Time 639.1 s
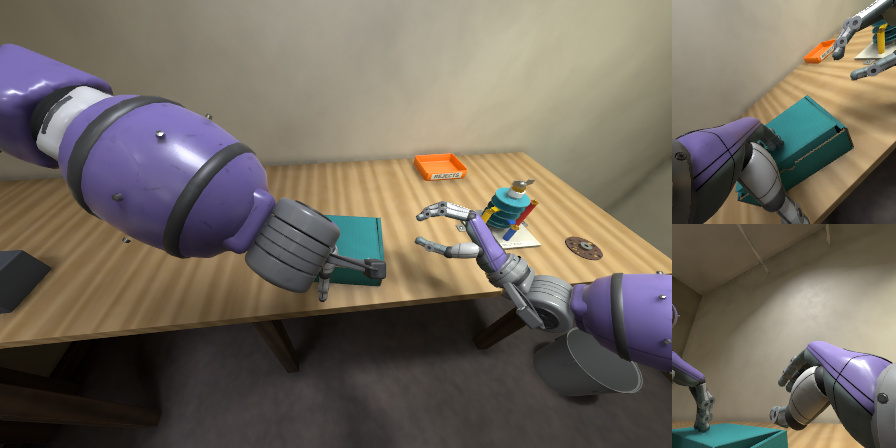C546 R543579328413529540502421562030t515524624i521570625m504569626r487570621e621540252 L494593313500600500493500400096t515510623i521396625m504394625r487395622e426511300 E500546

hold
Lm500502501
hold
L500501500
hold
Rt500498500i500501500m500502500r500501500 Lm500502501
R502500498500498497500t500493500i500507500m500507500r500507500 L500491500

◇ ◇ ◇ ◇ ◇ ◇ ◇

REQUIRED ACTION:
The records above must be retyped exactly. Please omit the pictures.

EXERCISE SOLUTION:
Time 639.1 s
C546 R543579328413529540502421562030t515524624i521570625m504569626r487570621e621540252 L494593313500600500493500400096t515510623i521396625m504394625r487395622e426511300 E500546

hold
Lm500502501
hold
L500501500
hold
Rt500498500i500501500m500502500r500501500 Lm500502501
R502500498500498497500t500493500i500507500m500507500r500507500 L500491500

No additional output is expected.